The Effects of Meditation and Music on Stress in College Individuals ()
1. Introduction
Stress is a universal human experience – whether it be on a daily basis or simply an occasional disruption. Global crises, unstable economies, and technology diminishing the separation between work and home have created a modern society that demands more from individuals in all aspects of their lives. The picture of the contemporary world is clear: chronic stress affects an increasing number of healthy individuals each year. This escalating trend has fostered an increasing interest in forms of treatment to improve one’s tolerance to stressful situations without having to enter a physician’s office or add a new prescription. Physiologically, stress is characterized as an increase in heart rate and blood pressure, as well as a decrease in alpha-frequency brainwaves. Hans Selye, better known as “the father of stress research,” was the first to apply what was once solely a term in the realm of physics to the medical field. He defined this concept as “a nonspecific response of the body to any demand” [1]. Stressors, such as one’s work and personal life becoming increasingly demanding, leave an individual with an internal conflict between the pressure of their environment and their own perception of their strengths and/or skills—an imbalance that generates what society recognizes as stress.
Activated when the body perceives a psychological or physiological stressor, the hypothalamus-pituitary-adrenal axis (HPA) begins a cascade of hormone release. First, Corticotropin-releasing hormone (CRH) and Arginine vasopressin (AVP) from the hypothalamus trigger the secretion of Adrenocorticotropic hormone (ACTH) from the pituitary gland. This consequently triggers the release of glucocorticoids from the adrenal cortex, which in turn create effects on metabolism and immunity. The Sympathetic-adrenal-medulla (SAM) axis, the second hormone cascade involved in stress, utilizes nerves of the peripheral sympathetic system to release Norepinephrine (NE) and the adrenal medulla to secrete Epinephrine (Epi). These two catecholamines, along with glucocorticoids from the HPA axis, circulate the system and interact with a variety of cells to deviate physiological components from baseline values [2].
This activation of the sympathetic nervous system triggers the body to enter “fight or flight” mode. The physiological changes noted above in response to these axes lead to a number of variables that can be quantitatively measured as a record of stress. The peripheral vasculature exhibits increased blood pressure due to hormones signaling the heart to pump at an increased rate. The alpha wave (9 - 12 Hz), most associated with the brain in its “idle” state, is best correlated with mental stress in comparison to delta (0.5 - 5 Hz), etc. waves [3]. As stress increases, an electroencephalogram (EEG) can be used to evaluate neurophysiology and how the corresponding activation of alpha waves, particularly in the frontal and occipital lobes of the brain, inversely decrease in power.

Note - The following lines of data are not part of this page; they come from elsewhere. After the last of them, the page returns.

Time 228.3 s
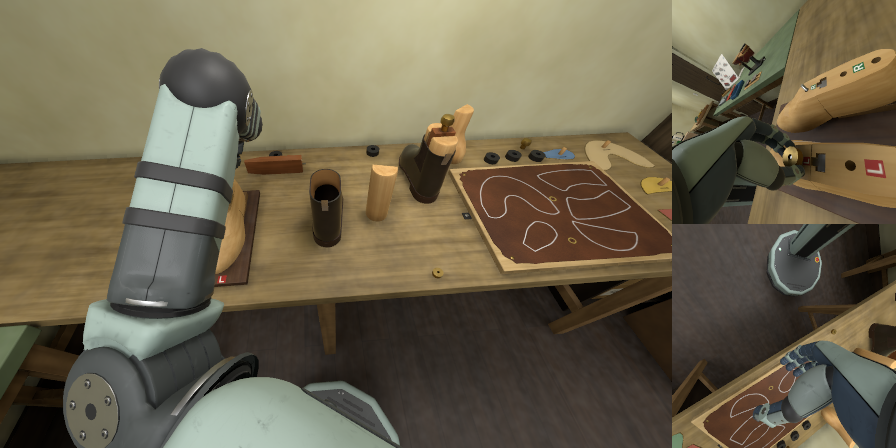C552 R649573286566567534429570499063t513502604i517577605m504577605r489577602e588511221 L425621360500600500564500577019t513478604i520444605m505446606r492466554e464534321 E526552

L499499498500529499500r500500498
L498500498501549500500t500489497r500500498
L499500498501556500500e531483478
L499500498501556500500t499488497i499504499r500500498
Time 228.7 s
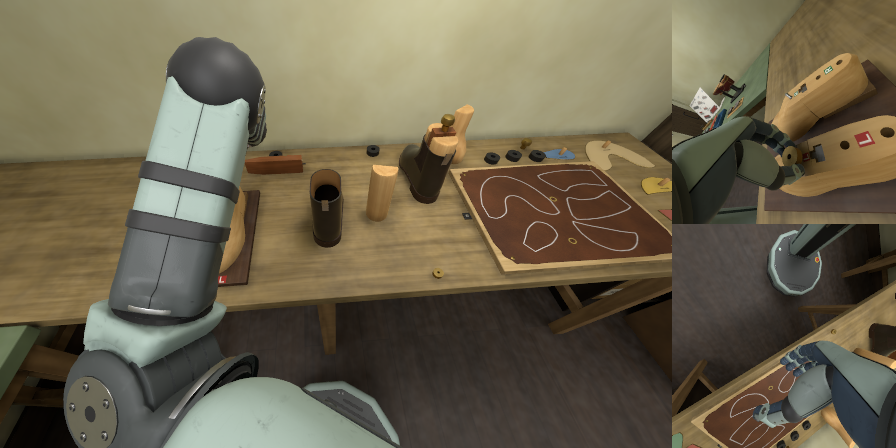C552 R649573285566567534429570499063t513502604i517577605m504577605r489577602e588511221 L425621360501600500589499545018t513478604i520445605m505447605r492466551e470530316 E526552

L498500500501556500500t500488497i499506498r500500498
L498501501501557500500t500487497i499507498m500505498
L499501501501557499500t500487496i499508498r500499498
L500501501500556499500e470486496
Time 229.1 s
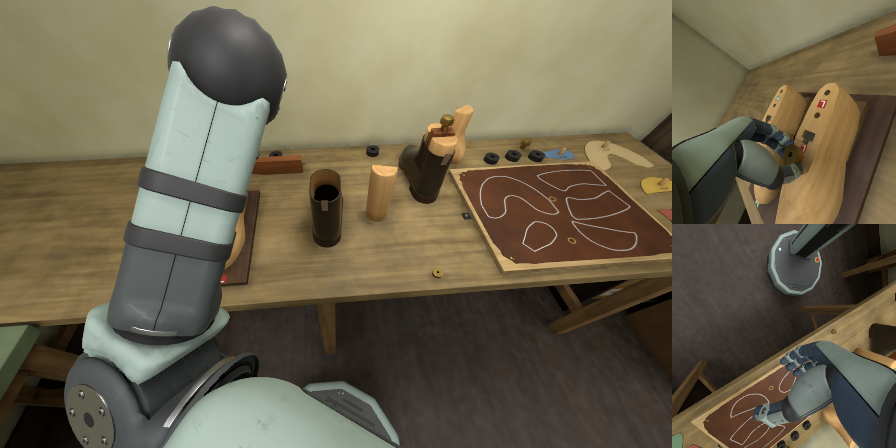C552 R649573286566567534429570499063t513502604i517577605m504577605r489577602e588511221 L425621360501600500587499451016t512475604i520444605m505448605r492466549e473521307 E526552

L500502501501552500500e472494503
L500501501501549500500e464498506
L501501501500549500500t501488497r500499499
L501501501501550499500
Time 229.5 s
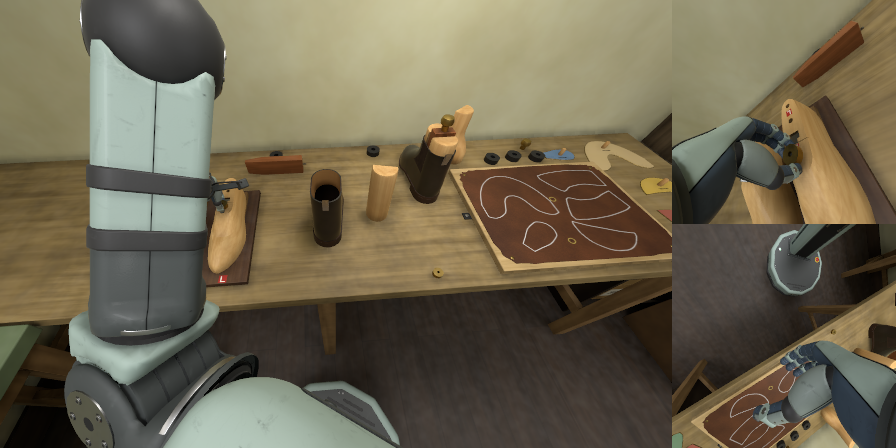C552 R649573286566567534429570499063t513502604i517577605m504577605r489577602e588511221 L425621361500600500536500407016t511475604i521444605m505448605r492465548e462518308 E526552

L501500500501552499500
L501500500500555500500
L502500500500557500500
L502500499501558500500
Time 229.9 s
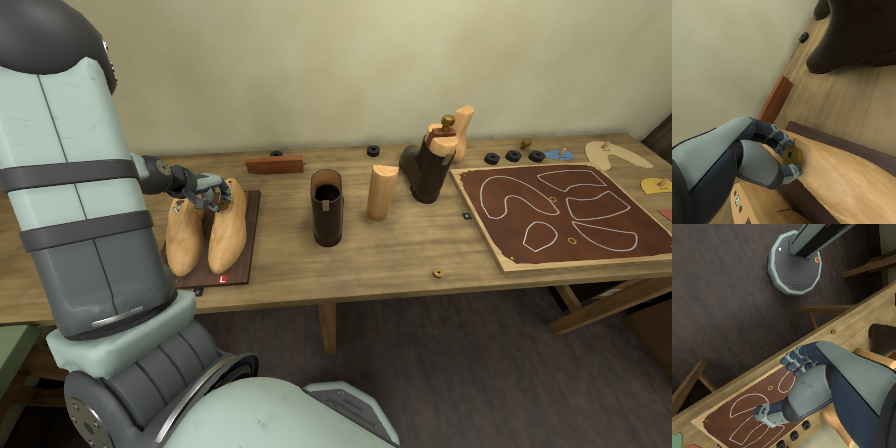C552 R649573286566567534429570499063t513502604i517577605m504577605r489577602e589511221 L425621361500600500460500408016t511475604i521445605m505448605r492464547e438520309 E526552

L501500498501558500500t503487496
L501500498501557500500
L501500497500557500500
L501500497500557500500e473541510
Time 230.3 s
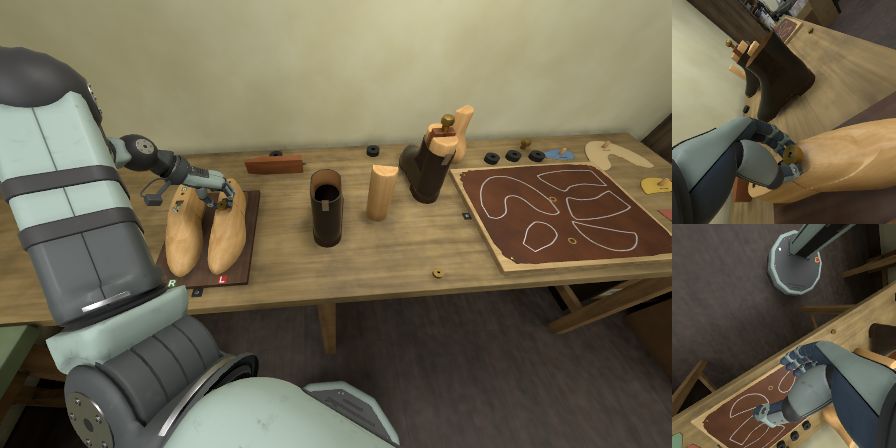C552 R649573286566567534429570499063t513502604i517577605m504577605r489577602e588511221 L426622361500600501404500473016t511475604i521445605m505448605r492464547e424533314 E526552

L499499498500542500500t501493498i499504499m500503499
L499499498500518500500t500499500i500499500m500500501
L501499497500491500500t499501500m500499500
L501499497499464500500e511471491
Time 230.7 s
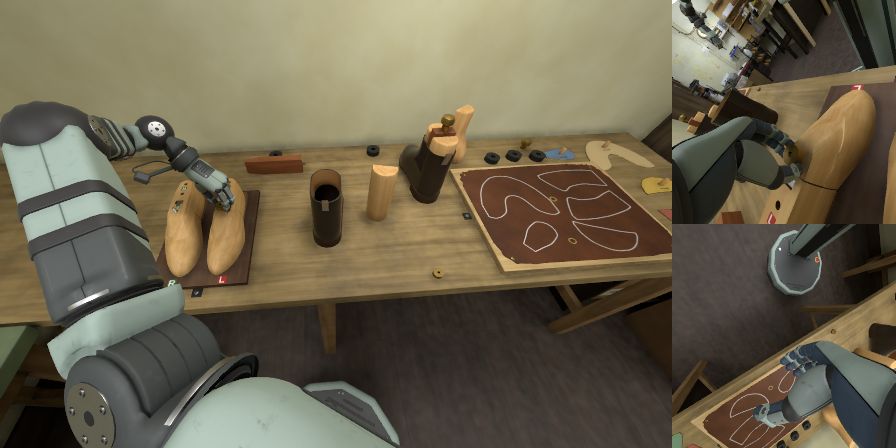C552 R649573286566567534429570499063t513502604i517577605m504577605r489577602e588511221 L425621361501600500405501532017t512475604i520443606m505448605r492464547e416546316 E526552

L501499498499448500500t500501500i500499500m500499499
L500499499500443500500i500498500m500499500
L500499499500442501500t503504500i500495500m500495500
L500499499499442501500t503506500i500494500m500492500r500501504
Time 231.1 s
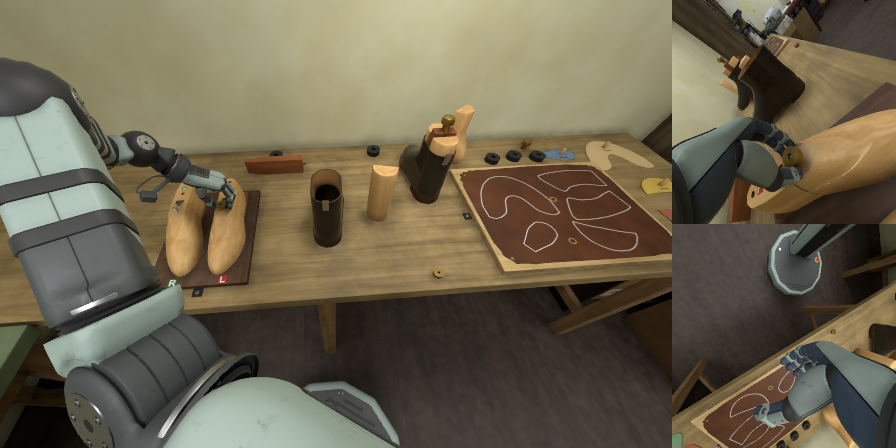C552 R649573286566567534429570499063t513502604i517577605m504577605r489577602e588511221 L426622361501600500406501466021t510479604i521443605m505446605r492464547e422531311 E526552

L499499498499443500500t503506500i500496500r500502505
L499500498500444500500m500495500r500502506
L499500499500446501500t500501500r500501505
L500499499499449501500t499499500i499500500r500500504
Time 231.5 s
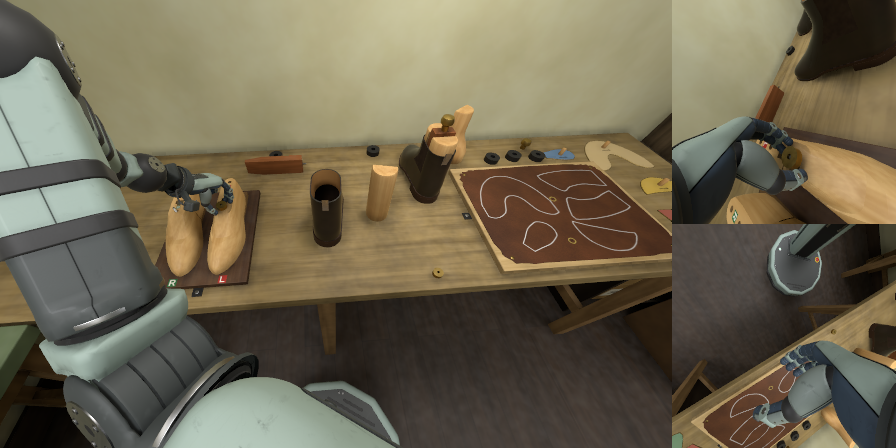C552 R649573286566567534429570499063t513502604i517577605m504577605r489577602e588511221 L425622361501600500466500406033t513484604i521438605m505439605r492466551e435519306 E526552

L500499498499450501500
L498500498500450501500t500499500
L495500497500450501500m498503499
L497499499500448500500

Many published studies examine the relationship between physiological trends, including heart rate and brain waves, and their correlation with anxiety and clinical treatment options. However, there is a lack of information for the general public about courses of action to follow in order to reduce such anxiety without pursuing clinical treatment. The following study is a cross-examination of the efficacy of three different self-regulatory treatment options that can be performed outside of a clinical setting. The combined evaluation of cardiac (heart rate) and EEG trends (alpha-frequency) will offer increased accuracy and reliability of the study’s determinations, as will it show the synergism of these two biological systems when being influenced by mental stress. We assessed quantitative measures of stress levels in 10 participants during a simulated stressor event after undergoing 2 different forms of therapeutic techniques – meditation and music. This objective study aimed to evaluate the benefits of self-regulatory strategies and their ability to improve stress tolerance. We hypothesized that music would have the greatest effect on improving an individual's tolerance to the stimulated stressor event. This result will appear as the greatest deviation from the control stressor recordings (no treatment, with stress test).
2. Methodology
Participants were recruited from the Baylor University campus in Waco, Texas. We assessed 10 college students (4 male, 6 female) with an age range of 19 - 23 (median age: 21). Each individual completed a pre-data screening questionnaire to collect information such as major and age, time since last meal, evaluation for chronic stress levels, etc. This questionnaire also screens for symptoms of abnormal cortisol levels which can serve as a biomarker for chronic stress conditions [4].
An EEG recording module and snap leads from iWorx technology systems will be used to collect left and right alpha frequency waves throughout the duration of data collection. A ZacVRate finger pulse oximeter will assess changes in heart rate by comparing the final and initial measurements. Leads are to be connected to the band according to Figure 1 seen below with conductive gel placed
Figure 1. Mean alpha frequency values of subjects (N = 10) during baseline and post-meditation stress scenarios depict a significant decrease in post-stressor data collection.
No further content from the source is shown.